League member Denny Latoszewski joked that with all the quarters they were putting in the cup, he expected prime rib for the final dinner. As the cup got heavier and heavier with quarters, fellow player Tanya “Joe” Walling joked it had better be surf and turf.

On Thursday night, there was neither, but players enjoyed Walling’s molasses cookies and lemon blueberry cream cheese croissants instead.

Walling and Taylor teamed up against Latoszewski and fellow competitor Jerry Moistner.

Walling and Moistner had competed together in the American Legion Riders’ annual chili cook-off last month, where Walling took first and Moistner took second.

Walling became distracted during the game while showing off pictures of her newborn granddaughter. She mistakenly recorded a point for another team under her own team’s name, and the other players teased her about it. Ultimately, they decided one mistake was forgivable after she jokingly tried to pawn off scorekeeping on someone else.

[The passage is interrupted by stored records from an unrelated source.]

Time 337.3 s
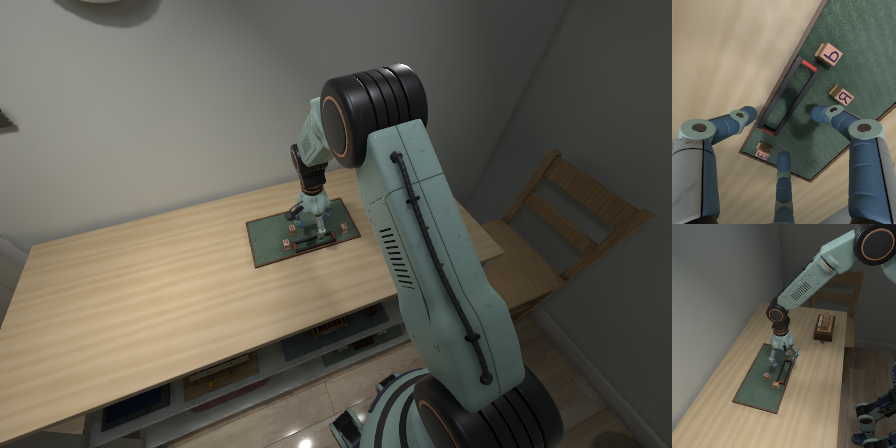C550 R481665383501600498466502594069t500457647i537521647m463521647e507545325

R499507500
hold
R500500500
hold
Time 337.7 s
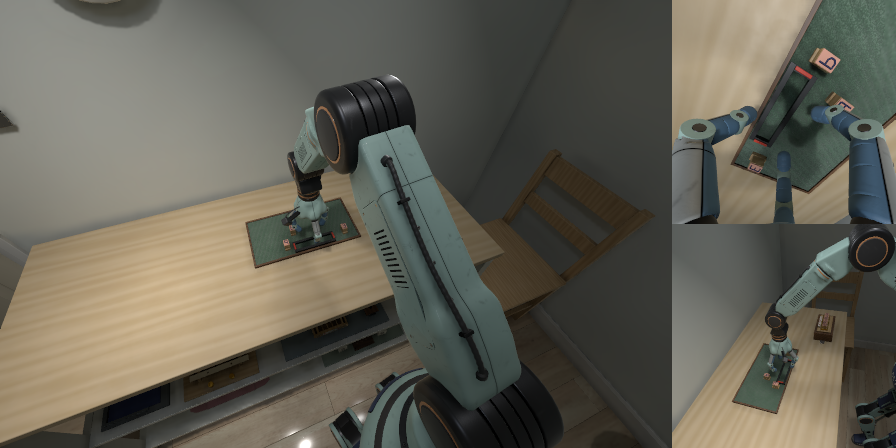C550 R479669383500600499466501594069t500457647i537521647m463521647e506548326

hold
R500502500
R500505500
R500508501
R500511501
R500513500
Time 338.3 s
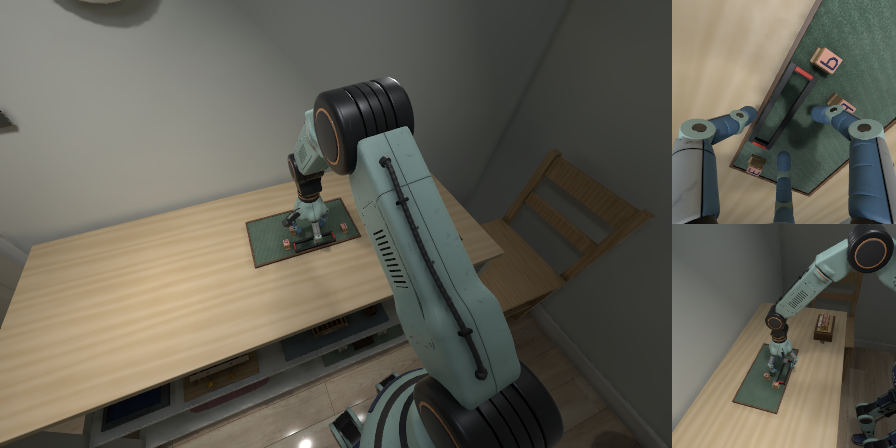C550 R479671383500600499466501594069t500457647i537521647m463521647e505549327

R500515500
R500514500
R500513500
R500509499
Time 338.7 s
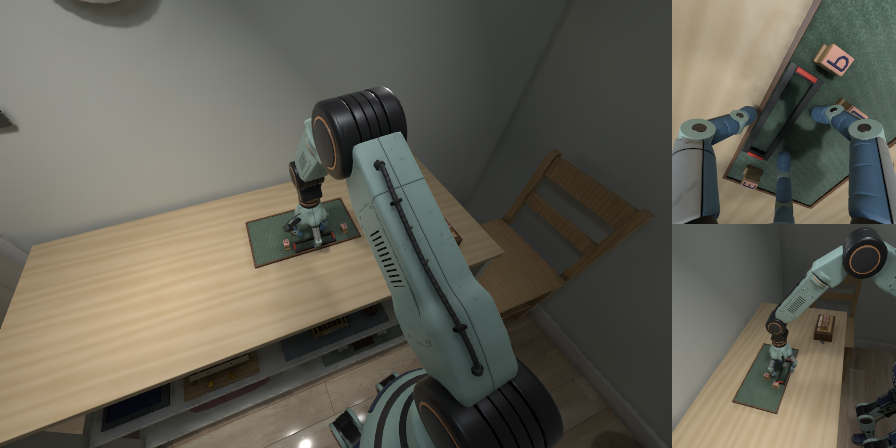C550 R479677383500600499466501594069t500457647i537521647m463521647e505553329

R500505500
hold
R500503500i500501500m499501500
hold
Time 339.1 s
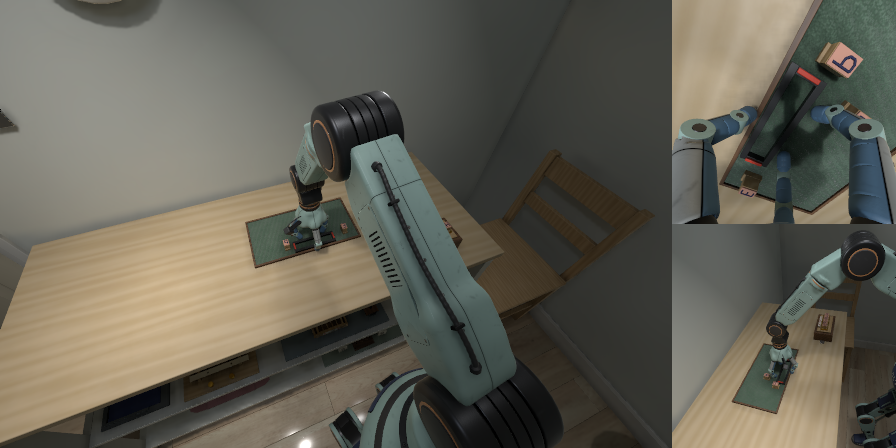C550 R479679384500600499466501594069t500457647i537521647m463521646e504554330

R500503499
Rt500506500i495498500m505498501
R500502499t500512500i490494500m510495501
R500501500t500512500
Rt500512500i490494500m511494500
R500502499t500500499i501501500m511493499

Competition and conversation kept some teams there until after 9:00 p.m., when the post would normally have closed.

“We started out all right, then it was downhill from there,” Latoszewski said as he and Moistner were losing the final game 8-3.

“Let’s do it Joe,” Taylor said. “Finish this game.”

Taylor and Walling ended the night by winning both that game and a majority of the games they played.

“Euchre is fun. It’s a Michigan tradition,” Taylor said. “It brings people together.”